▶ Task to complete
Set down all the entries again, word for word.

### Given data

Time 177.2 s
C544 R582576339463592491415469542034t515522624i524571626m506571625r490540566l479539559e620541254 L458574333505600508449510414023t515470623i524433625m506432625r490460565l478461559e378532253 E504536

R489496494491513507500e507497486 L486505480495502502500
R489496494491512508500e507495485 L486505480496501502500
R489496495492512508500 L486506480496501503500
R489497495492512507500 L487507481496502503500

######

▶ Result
Time 177.2 s
C544 R582576339463592491415469542034t515522624i524571626m506571625r490540566l479539559e620541254 L458574333505600508449510414023t515470623i524433625m506432625r490460565l478461559e378532253 E504536

R489496494491513507500e507497486 L486505480495502502500
R489496494491512508500e507495485 L486505480496501502500
R489496495492512508500 L486506480496501503500
R489497495492512507500 L487507481496502503500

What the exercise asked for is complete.